Após uma negociação exaustiva de um ano e seis meses, a categoria já havia cedido a todos os pedidos do governo, eles decidem apresentar uma tabela de reajuste de 15%, dividido em três parcelas, de 6%, 6% e 3% respectivamente para os anos de 2016, 2017 e 2018.

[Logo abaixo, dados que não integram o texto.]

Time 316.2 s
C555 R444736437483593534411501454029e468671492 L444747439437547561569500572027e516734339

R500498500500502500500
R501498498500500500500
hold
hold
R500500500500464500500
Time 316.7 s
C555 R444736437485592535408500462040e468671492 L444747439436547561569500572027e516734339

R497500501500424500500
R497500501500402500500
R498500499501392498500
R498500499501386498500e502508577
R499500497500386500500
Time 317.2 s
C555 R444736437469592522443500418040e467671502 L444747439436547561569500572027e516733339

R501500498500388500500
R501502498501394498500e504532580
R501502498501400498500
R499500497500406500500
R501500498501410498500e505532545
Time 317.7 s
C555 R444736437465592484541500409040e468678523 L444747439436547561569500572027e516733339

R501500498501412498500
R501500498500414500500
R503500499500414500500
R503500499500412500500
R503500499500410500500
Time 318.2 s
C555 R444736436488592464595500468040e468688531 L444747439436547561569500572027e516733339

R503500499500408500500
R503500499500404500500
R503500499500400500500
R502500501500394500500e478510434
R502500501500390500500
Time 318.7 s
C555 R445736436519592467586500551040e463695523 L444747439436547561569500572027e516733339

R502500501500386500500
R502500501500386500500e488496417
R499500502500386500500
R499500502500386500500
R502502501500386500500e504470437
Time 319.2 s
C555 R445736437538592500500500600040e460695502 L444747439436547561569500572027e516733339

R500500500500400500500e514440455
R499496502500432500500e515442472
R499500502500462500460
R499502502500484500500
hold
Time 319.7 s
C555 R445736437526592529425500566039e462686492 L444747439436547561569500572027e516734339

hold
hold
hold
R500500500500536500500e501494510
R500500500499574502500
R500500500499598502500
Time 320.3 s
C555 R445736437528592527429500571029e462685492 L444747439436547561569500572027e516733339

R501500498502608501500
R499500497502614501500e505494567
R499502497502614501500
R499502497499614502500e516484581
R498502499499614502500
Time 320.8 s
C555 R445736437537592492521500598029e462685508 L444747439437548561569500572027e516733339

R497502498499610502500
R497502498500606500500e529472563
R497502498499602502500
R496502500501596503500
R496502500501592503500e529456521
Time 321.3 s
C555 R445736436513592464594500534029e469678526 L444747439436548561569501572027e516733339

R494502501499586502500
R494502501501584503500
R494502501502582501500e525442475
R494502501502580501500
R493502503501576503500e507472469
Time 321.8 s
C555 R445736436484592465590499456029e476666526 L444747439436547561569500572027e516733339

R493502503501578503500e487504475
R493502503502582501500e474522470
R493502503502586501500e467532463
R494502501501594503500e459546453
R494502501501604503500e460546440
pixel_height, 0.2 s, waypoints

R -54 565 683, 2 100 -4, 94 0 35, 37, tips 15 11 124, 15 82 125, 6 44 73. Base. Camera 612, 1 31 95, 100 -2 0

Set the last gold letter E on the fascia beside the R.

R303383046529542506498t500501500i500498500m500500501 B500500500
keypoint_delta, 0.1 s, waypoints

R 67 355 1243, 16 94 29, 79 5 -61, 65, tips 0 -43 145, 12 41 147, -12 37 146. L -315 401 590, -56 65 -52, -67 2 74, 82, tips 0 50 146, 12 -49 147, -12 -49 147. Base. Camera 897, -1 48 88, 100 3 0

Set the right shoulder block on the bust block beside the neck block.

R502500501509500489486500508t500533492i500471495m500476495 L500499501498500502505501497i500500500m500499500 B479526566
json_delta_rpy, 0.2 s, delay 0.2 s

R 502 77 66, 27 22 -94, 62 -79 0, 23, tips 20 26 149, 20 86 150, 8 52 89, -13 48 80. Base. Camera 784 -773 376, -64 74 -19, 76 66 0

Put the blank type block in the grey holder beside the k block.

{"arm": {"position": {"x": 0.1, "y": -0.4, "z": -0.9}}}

“Ressalte-se que, dentro da mesma Instituição, Polícia Civil, o tratamento dado pelo Governo às categorias que compõem a mesma foi extremamente diferenciado, de um lado figura aquela agraciada com 40.7% de reajuste em seu subsídio, implantados ao longo do ano de 2015 e em última parcela no mês de junho de 2016, no outro extremo, relegados ao descaso, estão as outras categorias, tão dignas quanto aquela, de receberem tratamento equivalente. As demais, nossa categoria inclusive, foram ‘merecedoras’ de ínfimos 5% no ano de 2015, nada além. Estabeleceu-se um verdadeiro abismo. Em uma balança de dois pesos e duas medidas, foram criadas as bases do desequilíbrio e da insatisfação”, afirmou a presidente da Apotec, Anne Kelly.

Dessa forma, a categoria não teve outra escolha, senão deliberar por uma paralisação de 48h, que terá inicio na próxima quinta-feira.